EP by Jett Rebel
- Released: 18 January 2019
- Recorded: 2018
- Studio: Wisseloord Studios
- Genre: Pop, rock
- Length: 16 min 52 sec
- Label: Baby Tiger Records
- Producer: Jett Rebel

Jett Rebel chronology
| 7 (2018) | Yeah Yeah Yeah No (2019) | Live Forever (2019) |

= Yeah Yeah Yeah No =

¥eah ¥eah ¥eah No is the third official EP by multi-instrumentalist and Dutch singer Jett Rebel. The EP was released on 18 January 2019 without any announcement. The first and only single of this EP was launched on 7 June 2019, Waiting For The Weekend. This coincided with Rebel's first encounter in England. On 11 June 2019 Rebel put on his first show in Notting Hill Arts Club in London.

==Recording==
¥eah ¥eah ¥eah No was recorded live at the Wisseloord Studios. For the second time Rebel went into the studio with the power trio Jett Rebel 3, this time with drummer Willem van der Krabben and bassist Xander Vrienten. This is also the 2nd time Rebel chooses not to do everything on his own, just like in 2016 when recording the album Don't Die On Me Now. "Everything you hear on the record sounds exactly as it should be, Rebel says to music news from the UK".

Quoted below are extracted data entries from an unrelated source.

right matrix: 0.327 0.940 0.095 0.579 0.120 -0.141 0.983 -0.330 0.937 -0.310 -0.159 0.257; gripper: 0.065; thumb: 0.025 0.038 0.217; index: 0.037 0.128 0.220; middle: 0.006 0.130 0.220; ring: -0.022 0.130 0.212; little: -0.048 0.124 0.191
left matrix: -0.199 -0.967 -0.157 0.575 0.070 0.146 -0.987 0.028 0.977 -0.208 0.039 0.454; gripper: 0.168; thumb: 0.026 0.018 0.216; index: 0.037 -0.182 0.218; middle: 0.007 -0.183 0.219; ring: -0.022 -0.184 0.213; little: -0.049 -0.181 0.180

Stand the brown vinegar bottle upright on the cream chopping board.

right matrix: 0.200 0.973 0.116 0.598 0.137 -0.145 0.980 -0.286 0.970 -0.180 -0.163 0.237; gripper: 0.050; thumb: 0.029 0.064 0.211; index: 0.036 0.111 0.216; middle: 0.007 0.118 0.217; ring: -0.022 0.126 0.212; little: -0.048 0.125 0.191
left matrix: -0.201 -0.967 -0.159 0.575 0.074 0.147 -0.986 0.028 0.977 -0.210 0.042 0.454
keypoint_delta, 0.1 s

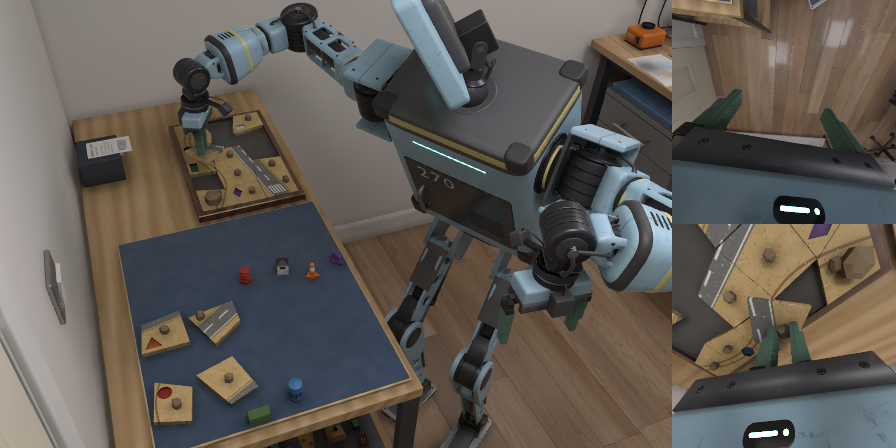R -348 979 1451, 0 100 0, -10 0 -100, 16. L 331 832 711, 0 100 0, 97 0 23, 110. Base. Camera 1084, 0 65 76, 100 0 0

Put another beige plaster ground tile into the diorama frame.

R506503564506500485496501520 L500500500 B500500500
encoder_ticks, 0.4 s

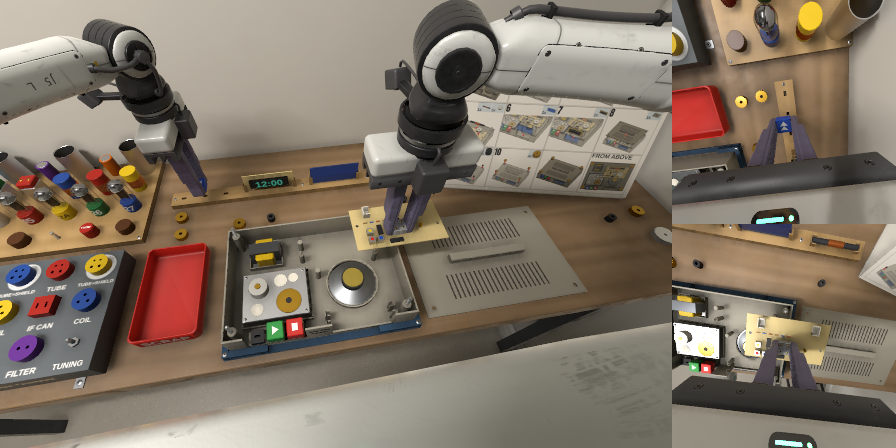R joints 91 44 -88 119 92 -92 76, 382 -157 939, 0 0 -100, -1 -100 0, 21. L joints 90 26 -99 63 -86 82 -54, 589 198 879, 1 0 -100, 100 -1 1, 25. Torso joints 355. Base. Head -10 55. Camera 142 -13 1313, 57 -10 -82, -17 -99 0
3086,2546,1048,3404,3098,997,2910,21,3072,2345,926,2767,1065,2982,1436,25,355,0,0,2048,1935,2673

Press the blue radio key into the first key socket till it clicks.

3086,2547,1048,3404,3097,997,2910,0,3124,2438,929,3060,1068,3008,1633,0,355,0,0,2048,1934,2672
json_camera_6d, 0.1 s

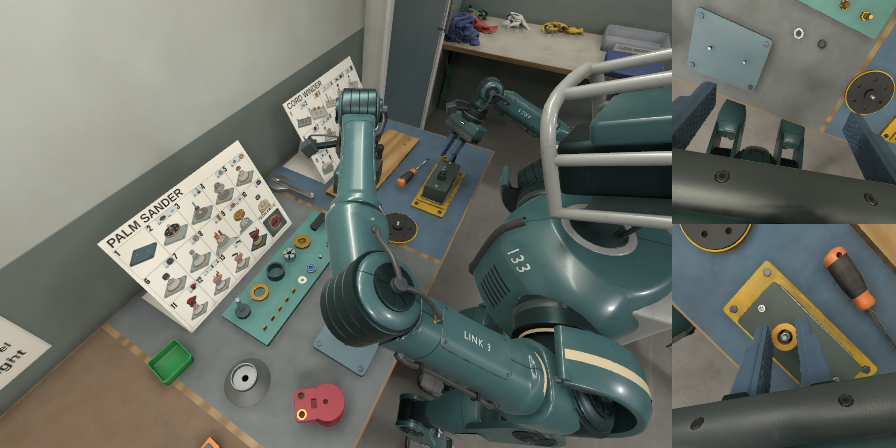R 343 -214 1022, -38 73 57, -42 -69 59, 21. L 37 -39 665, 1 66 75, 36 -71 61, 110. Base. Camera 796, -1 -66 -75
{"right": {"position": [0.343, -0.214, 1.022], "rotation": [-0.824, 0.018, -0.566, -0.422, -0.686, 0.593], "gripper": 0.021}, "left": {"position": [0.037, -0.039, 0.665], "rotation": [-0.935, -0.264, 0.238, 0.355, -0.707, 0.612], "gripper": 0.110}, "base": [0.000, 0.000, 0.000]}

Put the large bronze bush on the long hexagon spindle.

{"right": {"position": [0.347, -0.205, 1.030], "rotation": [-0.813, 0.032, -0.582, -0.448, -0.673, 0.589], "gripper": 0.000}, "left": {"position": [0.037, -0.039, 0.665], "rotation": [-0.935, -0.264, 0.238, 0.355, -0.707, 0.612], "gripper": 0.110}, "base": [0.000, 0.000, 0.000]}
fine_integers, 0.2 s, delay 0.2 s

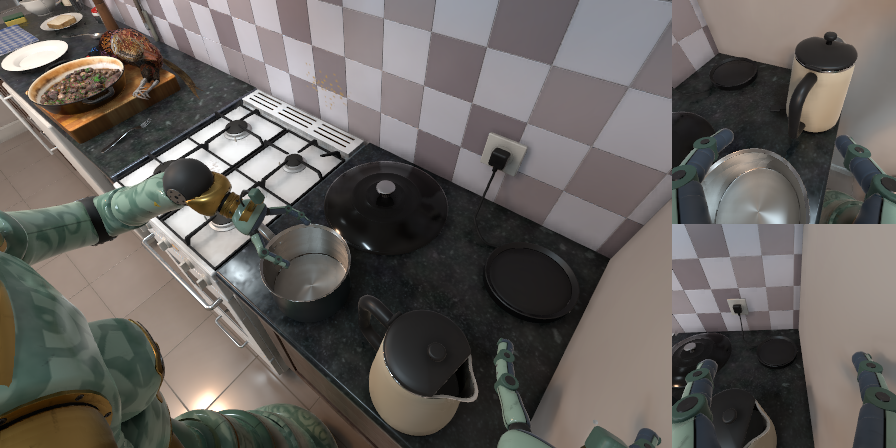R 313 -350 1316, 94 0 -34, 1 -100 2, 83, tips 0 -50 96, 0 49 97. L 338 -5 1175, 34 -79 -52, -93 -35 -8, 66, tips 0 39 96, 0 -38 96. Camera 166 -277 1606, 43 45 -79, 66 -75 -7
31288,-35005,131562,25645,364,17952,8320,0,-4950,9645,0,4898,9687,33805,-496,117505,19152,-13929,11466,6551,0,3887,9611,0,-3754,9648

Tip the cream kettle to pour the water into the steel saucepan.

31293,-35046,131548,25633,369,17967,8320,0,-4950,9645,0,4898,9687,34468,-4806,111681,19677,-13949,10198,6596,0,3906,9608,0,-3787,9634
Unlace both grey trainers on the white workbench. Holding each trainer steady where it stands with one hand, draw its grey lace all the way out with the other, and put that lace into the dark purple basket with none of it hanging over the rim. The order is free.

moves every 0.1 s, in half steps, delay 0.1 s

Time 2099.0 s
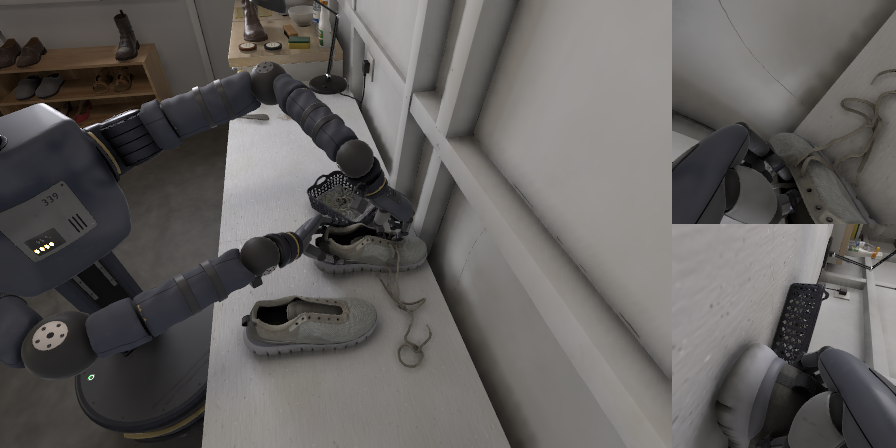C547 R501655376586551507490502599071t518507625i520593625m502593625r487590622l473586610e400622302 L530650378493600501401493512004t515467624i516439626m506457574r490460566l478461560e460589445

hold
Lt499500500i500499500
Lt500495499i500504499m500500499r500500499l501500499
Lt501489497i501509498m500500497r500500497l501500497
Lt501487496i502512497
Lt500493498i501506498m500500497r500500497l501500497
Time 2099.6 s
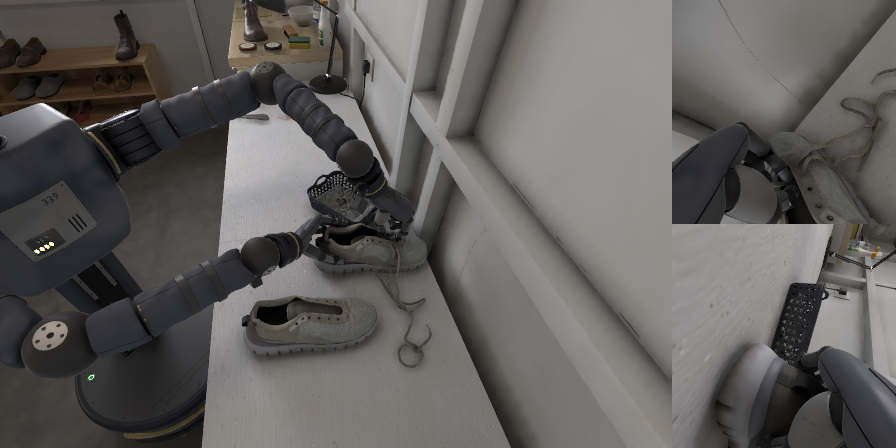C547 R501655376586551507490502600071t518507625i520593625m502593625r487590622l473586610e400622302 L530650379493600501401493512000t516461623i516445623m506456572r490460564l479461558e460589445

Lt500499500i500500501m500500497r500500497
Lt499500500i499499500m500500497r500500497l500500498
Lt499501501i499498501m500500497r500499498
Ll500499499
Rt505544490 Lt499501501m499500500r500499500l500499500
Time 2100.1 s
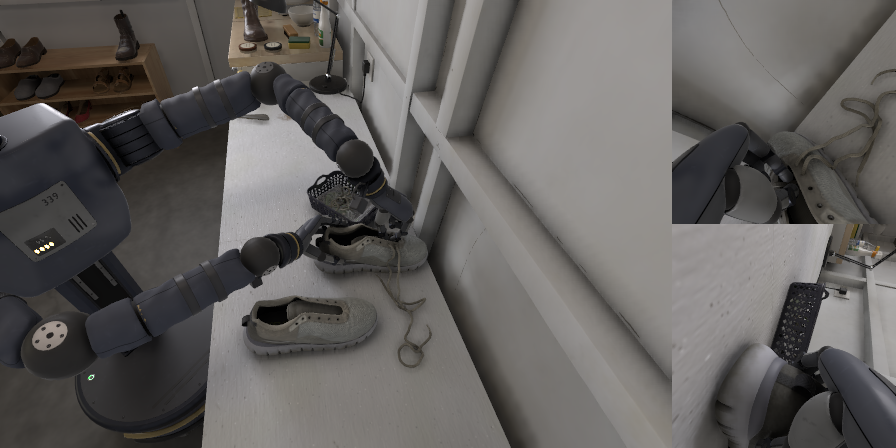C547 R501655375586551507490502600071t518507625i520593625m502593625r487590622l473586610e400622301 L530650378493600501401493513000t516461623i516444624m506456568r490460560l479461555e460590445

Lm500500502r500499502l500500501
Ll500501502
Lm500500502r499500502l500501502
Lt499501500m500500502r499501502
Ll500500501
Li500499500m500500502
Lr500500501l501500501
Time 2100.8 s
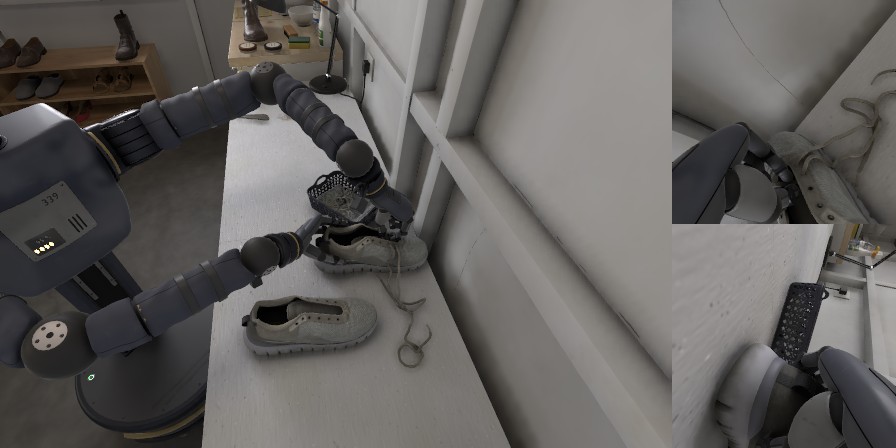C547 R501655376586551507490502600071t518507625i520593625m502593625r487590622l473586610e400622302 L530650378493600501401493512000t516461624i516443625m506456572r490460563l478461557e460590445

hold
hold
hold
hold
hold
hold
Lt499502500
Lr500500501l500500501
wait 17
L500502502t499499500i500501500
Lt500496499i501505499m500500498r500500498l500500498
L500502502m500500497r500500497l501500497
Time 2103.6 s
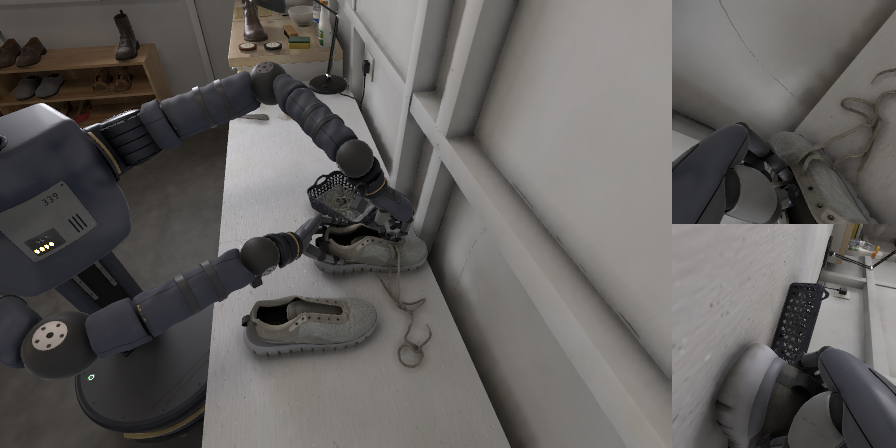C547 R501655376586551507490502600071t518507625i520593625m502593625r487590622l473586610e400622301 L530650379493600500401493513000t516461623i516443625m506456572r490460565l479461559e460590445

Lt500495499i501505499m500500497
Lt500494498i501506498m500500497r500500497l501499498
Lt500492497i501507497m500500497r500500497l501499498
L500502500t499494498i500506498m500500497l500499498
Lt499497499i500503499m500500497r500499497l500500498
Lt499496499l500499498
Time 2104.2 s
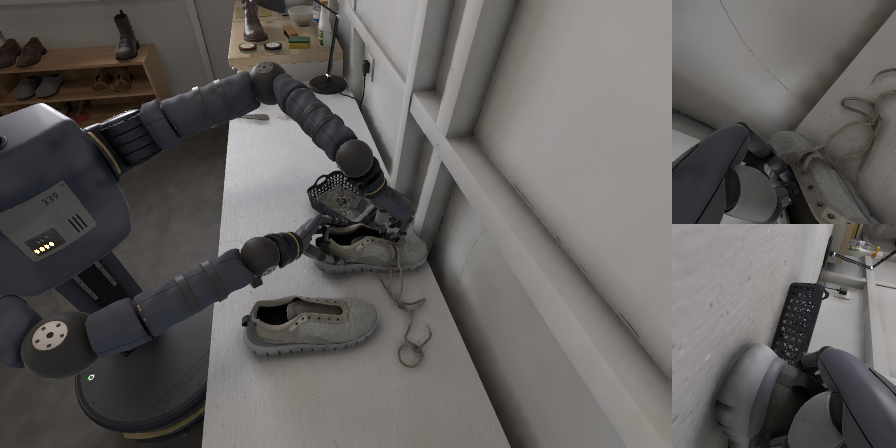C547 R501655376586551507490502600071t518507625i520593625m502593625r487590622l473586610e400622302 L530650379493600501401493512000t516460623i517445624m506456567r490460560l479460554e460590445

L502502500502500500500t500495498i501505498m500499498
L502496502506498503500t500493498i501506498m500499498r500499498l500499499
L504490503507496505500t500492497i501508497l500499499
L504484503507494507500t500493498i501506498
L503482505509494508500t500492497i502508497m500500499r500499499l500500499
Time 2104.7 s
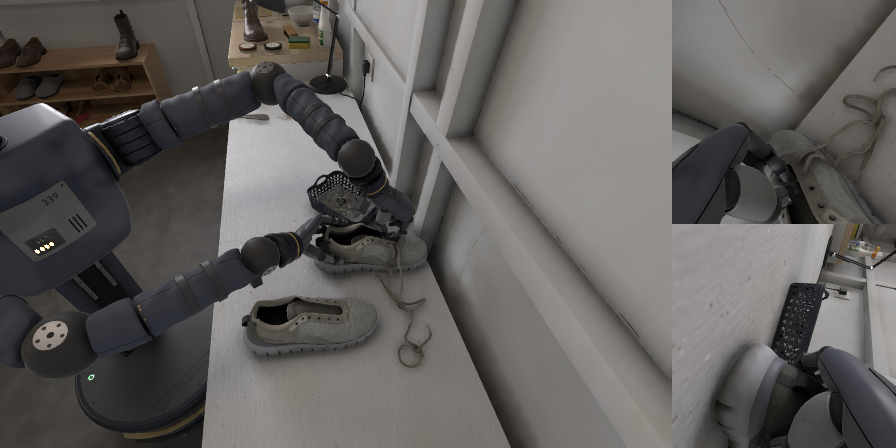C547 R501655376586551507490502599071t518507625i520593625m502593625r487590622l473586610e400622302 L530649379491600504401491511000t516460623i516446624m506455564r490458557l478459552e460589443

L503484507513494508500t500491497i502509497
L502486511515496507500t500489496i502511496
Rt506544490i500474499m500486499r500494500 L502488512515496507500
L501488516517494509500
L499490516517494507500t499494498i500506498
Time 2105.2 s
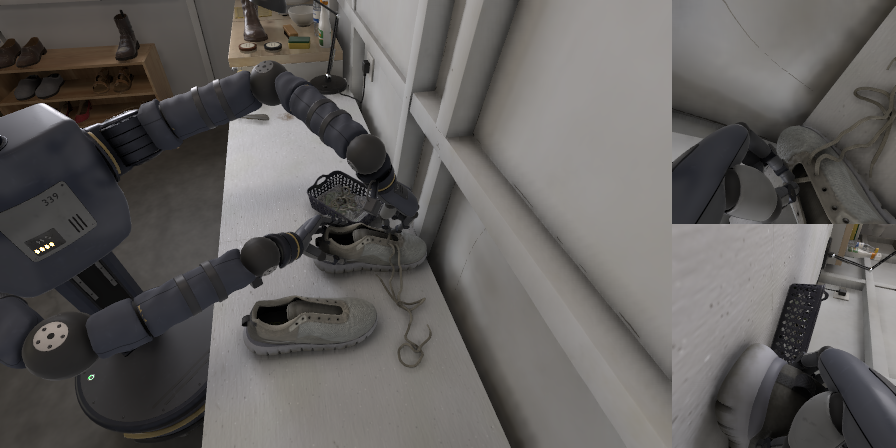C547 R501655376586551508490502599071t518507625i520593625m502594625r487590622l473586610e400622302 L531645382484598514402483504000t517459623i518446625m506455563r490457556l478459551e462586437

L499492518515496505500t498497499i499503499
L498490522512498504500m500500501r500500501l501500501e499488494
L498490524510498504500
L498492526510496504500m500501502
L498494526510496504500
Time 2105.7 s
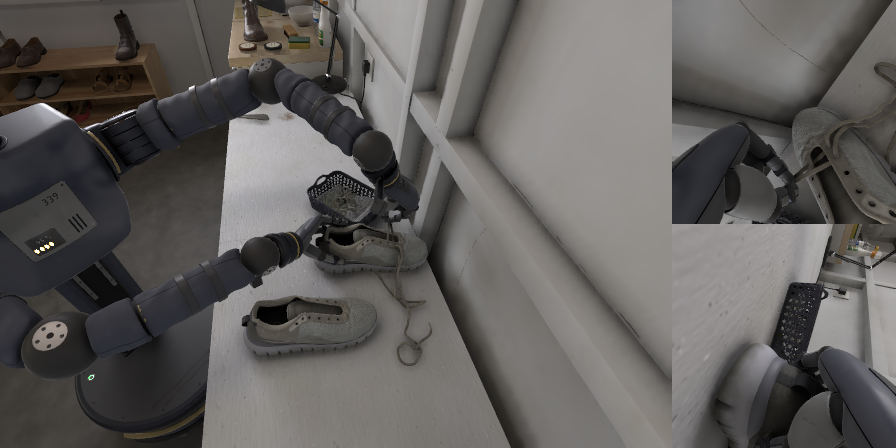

For this EP there are 3 extra tracks played live but in the end they didn't make it to the EP. Tracks: Lady On The Hill, Bleed Me An Ocean and Slowdancer. These tracks are regularly played live during performances at festivals or a tour. Something he does more often during his live shows, performing unreleased work.

==Track listening==
All songs written by Jett Rebel
1.
2. "Waiting For The Weekend" - 1:58
3. "Take Me" - 3:23
4. "Dancing Through The Room" - 3:34
5. "Do You Want Me" - 3:29
6. "I See You" - 4:25

==Personnel==
The EP is written, composed, arranged and produced by Jett Rebel. Audio engineering by Felix Tournier. Mixing by Peter Kriek. Darcy Proper did the mastering in the Wisseloord Studios.

=== Recorded live ===
- Jett Rebel - Lead vocals, guitar
- Xander Vrienten - Bass guitar
- Willem van der Krabben - drums

The EP ¥eah ¥eah ¥eah No is only available digitally.

=== Artwork ===
The artwork concept is by Jett Rebel, the picture on the cover was photographed by Jens van der Velde: "Jett Rebel artistically challenged me to ask more gray than black in this picture for his latest EP ¥eah ¥eah ¥eah No. Fortunately, the picture was taken in daylight. One take, not a post-production, just like he recorded his tracks".

¥eah ¥eah ¥eah No has been released on record label Baby Tiger Records, his own label.

==Reception==
The English media has paid particular attention to the ¥eah ¥eah ¥eah No EP. The reviews were positive. RT Lee in review for Subba-Cultcha: With ‘Waiting for the Weekend’ Jett Rebel is serving up a perfect slice of 50s rock ‘n’ roll infused punk-pop. It's big, it's sexy and it's glamorous. A guaranteed, solid-gold earworm of a single, ‘Waiting for the Weekend’ shouts open road, top down, summer-time fun – play & repeat. Jett Rebel lives, eats and breathes music, having played 250 festivals and 7 sold-out club tours so far.